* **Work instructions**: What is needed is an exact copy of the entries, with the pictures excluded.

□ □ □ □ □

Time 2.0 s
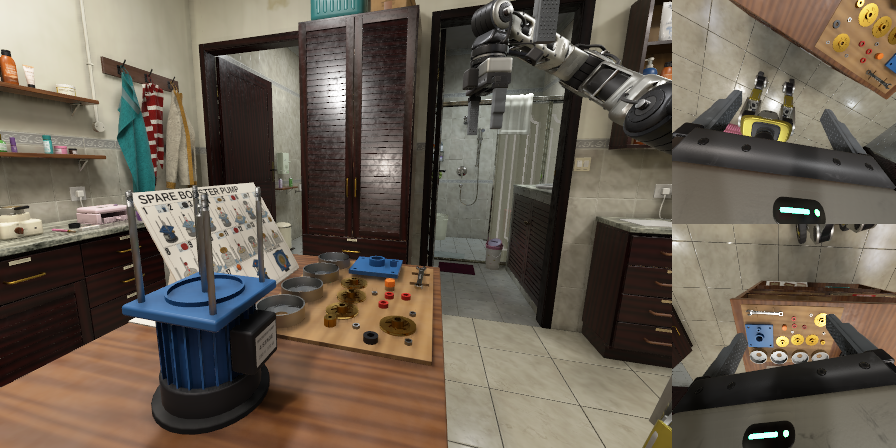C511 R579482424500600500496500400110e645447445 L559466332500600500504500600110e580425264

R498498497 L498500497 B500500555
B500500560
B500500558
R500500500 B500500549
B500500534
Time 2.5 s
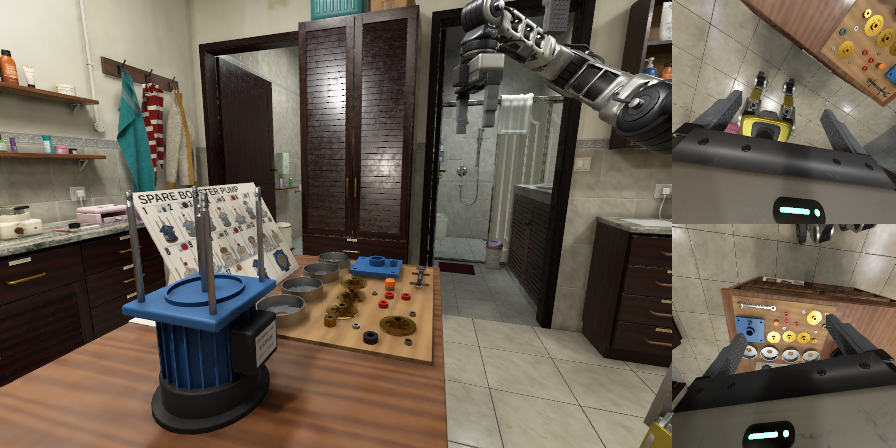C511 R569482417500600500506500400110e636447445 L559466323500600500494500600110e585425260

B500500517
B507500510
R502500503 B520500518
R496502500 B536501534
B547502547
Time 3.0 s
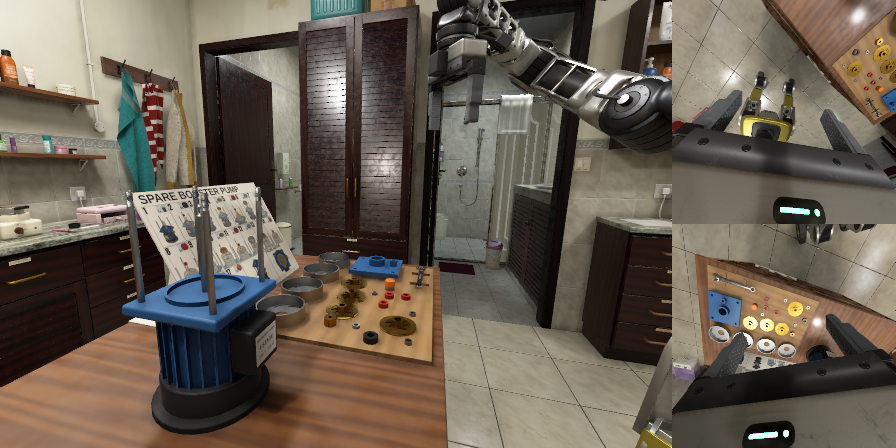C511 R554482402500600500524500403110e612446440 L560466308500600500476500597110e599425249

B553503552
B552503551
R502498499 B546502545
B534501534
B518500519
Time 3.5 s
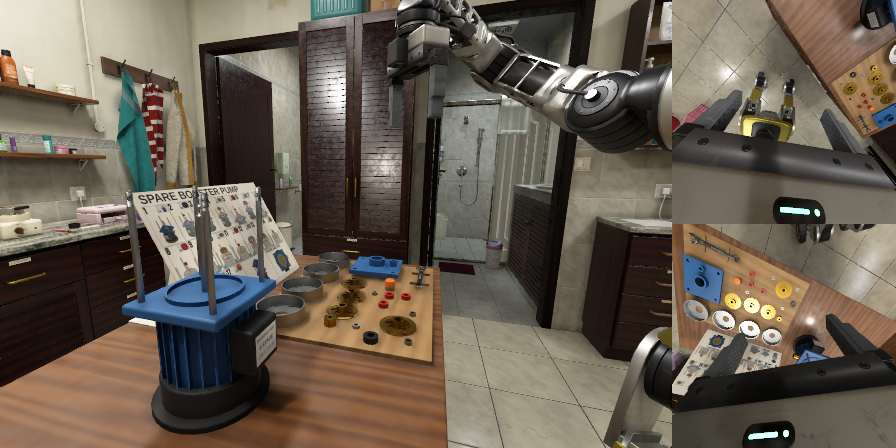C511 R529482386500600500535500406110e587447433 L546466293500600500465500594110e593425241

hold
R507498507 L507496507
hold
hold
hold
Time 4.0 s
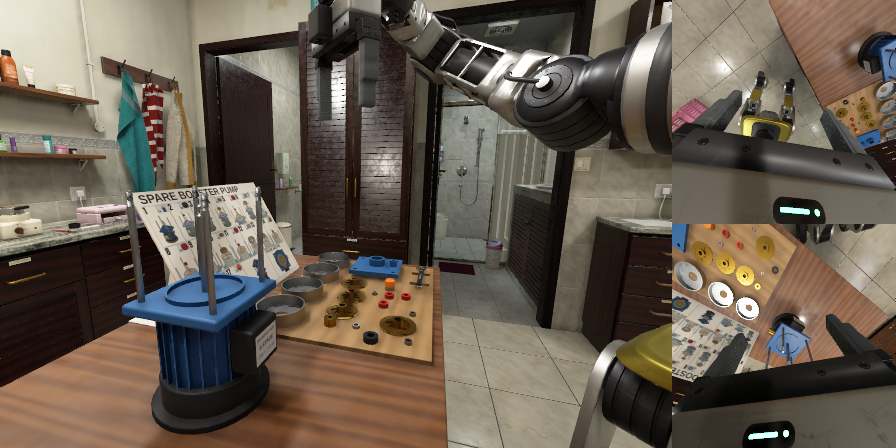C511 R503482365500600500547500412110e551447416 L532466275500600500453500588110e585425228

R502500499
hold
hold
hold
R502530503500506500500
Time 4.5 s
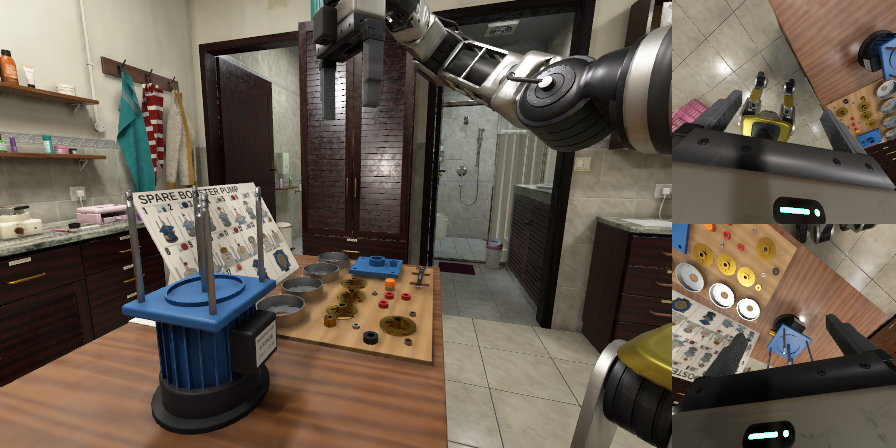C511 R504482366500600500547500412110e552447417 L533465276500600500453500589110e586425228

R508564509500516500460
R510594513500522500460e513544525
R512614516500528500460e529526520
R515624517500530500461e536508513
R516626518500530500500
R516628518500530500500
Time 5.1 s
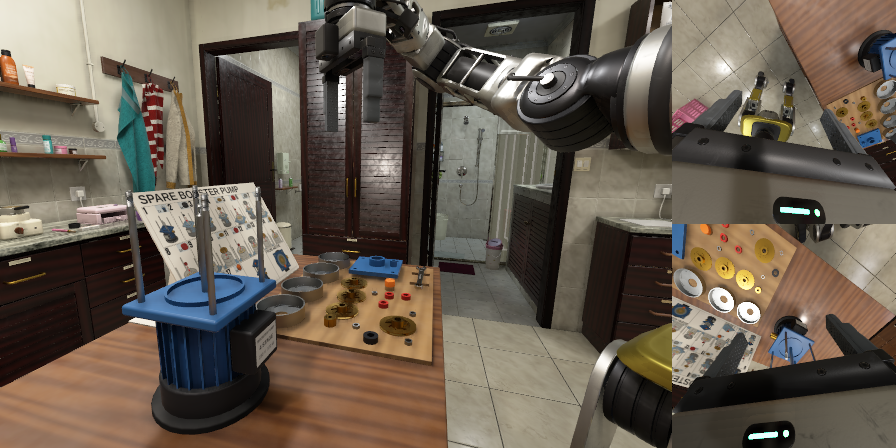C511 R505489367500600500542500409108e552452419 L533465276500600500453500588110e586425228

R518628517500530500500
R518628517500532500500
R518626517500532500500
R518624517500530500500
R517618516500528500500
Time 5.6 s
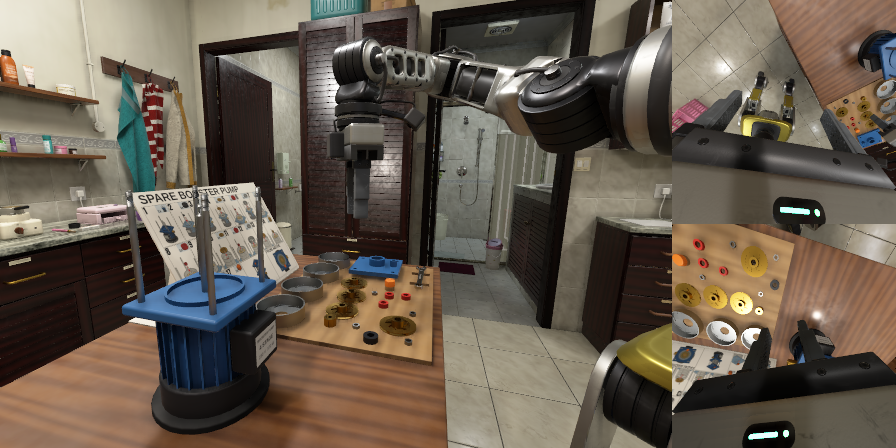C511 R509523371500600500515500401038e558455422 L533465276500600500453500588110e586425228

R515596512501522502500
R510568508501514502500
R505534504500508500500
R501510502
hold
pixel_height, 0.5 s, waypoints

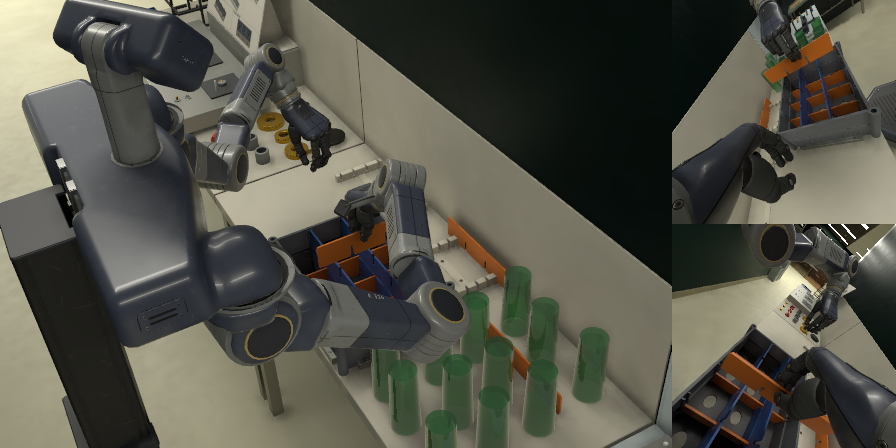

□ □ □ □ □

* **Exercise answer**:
Time 2.0 s
C511 R579482424500600500496500400110e645447445 L559466332500600500504500600110e580425264

R498498497 L498500497 B500500555
B500500560
B500500558
R500500500 B500500549
B500500534
Time 2.5 s
C511 R569482417500600500506500400110e636447445 L559466323500600500494500600110e585425260

B500500517
B507500510
R502500503 B520500518
R496502500 B536501534
B547502547
Time 3.0 s
C511 R554482402500600500524500403110e612446440 L560466308500600500476500597110e599425249

B553503552
B552503551
R502498499 B546502545
B534501534
B518500519
Time 3.5 s
C511 R529482386500600500535500406110e587447433 L546466293500600500465500594110e593425241

hold
R507498507 L507496507
hold
hold
hold
Time 4.0 s
C511 R503482365500600500547500412110e551447416 L532466275500600500453500588110e585425228

R502500499
hold
hold
hold
R502530503500506500500
Time 4.5 s
C511 R504482366500600500547500412110e552447417 L533465276500600500453500589110e586425228

R508564509500516500460
R510594513500522500460e513544525
R512614516500528500460e529526520
R515624517500530500461e536508513
R516626518500530500500
R516628518500530500500
Time 5.1 s
C511 R505489367500600500542500409108e552452419 L533465276500600500453500588110e586425228

R518628517500530500500
R518628517500532500500
R518626517500532500500
R518624517500530500500
R517618516500528500500
Time 5.6 s
C511 R509523371500600500515500401038e558455422 L533465276500600500453500588110e586425228

R515596512501522502500
R510568508501514502500
R505534504500508500500
R501510502
hold
pixel_height, 0.5 s, waypoints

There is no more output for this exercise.